Slave server configuration

You need to start your slave server with extra connection and sequence information configured in an XML file. The extra connection and sequences blocks are what make the sequences work in the following example:

<slave_config>

  <slaveserver>
    <name>master1</name>
    <hostname>localhost</hostname>
    <port>8282</port>
    <master>Y</master>
  </slaveserver>

  <connection>
    <name>MySQL</name>
    <server>localhost</server>
    <type>MYSQL</type>
    <access>Native</access>
    <database>test</database>
    <port>3306</port>
    <username>matt</username>
    <password>Encrypted 2be98afc86aa7f2e4cb79ce10df90acde</password>
  </connection>

  <sequences>

   <sequence>
    <name>test</name>
    <start>0</start>
    <connection>MySQL</connection>
    <schema/>
    <table>SEQ_TABLE</table>
    <sequence_field>SEQ_NAME</sequence_field>
    <value_field>SEQ_VALUE</value_field>
   </sequence>

  </sequences>

The start tag is optional and will default to 0 if you leave it out of the definition. You can define as many sequences as you like.

Servlet Information

Once the configuration files are changed as shown above, slave servers receive a new servlet that can be called as follows (authentication required):http://hostname:port/kettle/nextSequence/?name=SequenceName&increment=NumberOfIDsToReserveIn
case no increment is specified, 10000 IDs are reserved, for example:http://localhost:8282/kettle/nextSequence/?name=test
The servlet will return a simple piece of XML containing both the start of the range as well as the number of IDs reserved, or the increment:

<seq><value>570000</value><increment>10000</increment></seq>

Continuing with this example, the following row will be present in the SEQ_TABLE table:

mysql> select * from SEQ_TABLE where SEQ_NAME='test';
SEQ_NAME SEQ_VALUE
test 580000

Note: You must create the sequence table with the sequence field (<sequence_field>) as a primary key. This will guarantee uniqueness and allow for fast lookup of the sequence value (<value_field>).

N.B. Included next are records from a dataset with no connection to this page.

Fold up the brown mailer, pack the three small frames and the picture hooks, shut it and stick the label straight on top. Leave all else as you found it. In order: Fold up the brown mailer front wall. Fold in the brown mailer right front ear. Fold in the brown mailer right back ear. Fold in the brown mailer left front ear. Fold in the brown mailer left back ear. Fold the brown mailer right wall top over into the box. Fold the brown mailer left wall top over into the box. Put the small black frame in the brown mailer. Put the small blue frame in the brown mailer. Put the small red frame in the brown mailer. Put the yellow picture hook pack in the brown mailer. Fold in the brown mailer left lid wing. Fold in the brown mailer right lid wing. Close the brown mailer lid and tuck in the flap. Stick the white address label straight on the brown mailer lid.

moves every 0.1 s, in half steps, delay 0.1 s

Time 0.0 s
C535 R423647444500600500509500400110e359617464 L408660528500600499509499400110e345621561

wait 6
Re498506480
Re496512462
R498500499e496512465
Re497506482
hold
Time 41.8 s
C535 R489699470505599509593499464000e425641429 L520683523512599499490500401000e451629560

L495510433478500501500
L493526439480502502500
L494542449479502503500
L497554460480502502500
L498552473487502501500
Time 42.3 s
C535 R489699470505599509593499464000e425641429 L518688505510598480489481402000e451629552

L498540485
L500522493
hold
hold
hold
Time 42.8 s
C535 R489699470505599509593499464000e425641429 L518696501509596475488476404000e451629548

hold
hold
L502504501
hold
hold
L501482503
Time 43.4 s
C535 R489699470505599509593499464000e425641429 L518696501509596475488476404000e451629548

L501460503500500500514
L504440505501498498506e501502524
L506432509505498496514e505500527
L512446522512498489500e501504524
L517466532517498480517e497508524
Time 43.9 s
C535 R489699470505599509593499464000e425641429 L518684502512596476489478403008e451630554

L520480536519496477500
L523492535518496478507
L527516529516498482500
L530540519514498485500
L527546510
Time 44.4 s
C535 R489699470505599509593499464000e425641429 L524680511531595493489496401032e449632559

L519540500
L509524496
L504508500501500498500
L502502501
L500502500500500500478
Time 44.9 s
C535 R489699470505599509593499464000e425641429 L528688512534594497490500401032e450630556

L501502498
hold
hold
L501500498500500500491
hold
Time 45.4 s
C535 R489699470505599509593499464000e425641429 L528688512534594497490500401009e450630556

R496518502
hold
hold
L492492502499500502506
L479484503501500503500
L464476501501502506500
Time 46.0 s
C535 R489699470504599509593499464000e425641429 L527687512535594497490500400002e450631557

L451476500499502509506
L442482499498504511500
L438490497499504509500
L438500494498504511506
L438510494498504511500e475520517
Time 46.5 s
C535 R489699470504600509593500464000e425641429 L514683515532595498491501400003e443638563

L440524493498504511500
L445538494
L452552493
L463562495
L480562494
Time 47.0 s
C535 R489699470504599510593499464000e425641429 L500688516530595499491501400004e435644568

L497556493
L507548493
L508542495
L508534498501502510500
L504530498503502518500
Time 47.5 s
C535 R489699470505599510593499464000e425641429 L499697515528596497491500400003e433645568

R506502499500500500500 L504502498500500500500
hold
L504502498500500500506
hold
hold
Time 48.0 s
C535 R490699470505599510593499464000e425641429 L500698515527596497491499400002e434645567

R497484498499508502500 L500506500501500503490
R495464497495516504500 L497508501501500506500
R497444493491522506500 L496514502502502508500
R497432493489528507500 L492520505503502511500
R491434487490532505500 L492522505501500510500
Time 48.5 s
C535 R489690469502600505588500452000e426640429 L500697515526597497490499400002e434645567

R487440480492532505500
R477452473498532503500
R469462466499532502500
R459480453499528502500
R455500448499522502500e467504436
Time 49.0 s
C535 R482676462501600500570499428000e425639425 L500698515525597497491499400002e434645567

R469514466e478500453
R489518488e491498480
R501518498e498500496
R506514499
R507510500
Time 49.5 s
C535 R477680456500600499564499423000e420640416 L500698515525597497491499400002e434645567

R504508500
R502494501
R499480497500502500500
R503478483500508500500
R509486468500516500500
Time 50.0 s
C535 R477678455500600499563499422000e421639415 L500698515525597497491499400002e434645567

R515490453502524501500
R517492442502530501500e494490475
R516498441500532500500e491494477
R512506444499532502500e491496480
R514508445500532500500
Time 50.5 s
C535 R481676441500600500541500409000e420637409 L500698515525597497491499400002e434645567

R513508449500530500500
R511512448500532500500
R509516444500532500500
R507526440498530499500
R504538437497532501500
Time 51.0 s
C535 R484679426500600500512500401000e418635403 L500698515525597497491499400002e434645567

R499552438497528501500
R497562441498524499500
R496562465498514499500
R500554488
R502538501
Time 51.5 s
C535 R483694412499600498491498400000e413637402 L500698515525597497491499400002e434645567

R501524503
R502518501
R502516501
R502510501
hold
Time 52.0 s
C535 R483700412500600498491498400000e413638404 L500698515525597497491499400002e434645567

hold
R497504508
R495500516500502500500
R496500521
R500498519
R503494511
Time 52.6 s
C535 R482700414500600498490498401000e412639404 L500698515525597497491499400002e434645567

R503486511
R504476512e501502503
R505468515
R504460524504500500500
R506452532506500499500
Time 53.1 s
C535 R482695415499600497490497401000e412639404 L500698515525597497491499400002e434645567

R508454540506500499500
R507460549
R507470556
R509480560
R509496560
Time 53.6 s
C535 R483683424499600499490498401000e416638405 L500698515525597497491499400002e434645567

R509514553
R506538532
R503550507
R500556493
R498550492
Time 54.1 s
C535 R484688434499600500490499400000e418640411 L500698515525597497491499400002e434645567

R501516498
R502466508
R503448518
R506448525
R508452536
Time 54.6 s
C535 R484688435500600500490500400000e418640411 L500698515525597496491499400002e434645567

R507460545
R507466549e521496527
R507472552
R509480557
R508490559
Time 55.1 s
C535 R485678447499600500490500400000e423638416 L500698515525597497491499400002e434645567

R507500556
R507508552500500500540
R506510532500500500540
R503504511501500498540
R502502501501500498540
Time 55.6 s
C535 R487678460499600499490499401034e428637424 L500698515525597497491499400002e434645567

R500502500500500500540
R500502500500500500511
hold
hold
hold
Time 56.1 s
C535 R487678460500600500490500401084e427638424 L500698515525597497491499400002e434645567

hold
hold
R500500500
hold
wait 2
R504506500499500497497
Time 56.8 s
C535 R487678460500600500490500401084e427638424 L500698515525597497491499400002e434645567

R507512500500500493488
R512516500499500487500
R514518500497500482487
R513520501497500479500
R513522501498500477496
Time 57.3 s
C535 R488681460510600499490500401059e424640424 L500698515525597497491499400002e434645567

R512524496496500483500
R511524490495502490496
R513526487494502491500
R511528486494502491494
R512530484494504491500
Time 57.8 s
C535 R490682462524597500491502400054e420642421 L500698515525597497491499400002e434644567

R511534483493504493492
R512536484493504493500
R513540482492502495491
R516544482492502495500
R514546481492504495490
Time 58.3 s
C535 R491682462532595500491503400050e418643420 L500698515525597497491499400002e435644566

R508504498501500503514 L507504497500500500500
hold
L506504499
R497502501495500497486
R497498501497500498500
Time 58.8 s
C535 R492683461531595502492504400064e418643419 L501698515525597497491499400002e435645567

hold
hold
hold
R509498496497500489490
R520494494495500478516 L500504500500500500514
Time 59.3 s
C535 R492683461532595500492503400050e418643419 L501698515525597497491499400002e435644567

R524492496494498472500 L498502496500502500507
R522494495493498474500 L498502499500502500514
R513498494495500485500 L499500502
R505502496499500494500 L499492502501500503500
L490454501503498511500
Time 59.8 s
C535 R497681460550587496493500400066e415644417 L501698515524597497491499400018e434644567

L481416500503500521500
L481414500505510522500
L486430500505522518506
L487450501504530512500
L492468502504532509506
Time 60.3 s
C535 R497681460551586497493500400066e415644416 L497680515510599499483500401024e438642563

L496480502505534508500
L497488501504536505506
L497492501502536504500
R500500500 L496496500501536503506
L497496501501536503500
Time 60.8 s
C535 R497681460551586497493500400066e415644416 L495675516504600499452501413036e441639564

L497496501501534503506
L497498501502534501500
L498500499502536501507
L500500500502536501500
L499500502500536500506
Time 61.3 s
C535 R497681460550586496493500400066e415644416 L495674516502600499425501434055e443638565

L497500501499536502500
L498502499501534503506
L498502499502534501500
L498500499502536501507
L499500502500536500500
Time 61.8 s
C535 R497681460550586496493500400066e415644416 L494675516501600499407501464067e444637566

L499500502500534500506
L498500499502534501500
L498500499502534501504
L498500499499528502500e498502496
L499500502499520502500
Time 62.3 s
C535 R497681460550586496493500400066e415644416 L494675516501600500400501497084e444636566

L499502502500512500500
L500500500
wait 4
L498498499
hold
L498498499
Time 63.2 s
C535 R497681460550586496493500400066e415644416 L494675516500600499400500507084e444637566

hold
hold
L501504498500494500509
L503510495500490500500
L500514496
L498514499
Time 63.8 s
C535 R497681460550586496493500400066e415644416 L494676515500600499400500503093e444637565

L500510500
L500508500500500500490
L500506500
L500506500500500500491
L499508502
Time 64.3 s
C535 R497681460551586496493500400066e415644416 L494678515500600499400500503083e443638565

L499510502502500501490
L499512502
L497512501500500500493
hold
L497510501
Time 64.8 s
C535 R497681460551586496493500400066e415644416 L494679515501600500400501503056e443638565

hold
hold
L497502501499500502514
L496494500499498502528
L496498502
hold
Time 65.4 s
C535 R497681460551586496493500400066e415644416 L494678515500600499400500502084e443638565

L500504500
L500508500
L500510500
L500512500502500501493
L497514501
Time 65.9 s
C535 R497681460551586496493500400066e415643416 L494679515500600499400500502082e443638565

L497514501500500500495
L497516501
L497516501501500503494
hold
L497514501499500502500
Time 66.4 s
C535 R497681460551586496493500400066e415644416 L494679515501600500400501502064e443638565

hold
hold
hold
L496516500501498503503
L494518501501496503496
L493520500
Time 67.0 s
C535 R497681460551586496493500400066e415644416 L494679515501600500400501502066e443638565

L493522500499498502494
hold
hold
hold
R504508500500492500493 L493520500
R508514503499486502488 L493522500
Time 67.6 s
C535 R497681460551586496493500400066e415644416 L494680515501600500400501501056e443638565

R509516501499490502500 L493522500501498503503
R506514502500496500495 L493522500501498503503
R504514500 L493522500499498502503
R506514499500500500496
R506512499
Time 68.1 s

Automatic Loading and Creation

It can be a burden to maintain all your sequences in an XML file. Because of this, it is also possible to automatically load all the sequences from a database table. You can use the following construct to do it:

<autosequence>
    <connection>MySQL</connection>
    <schema/>
    <start>1234</start>
    <table>SEQ_TABLE</table>
    <sequence_field>SEQ_NAME</sequence_field>
    <value_field>SEQ_VALUE</value_field>

    <autocreate>N</autocreate>
</autosequence>

The <autocreate> tag allows any sequence name to be specified in the step without error. In that case, the sequence with the name specified will be created automatically with the start value from the <autosequence> specification.

Note: You should disable auto-creation of slave sequences in a production environment.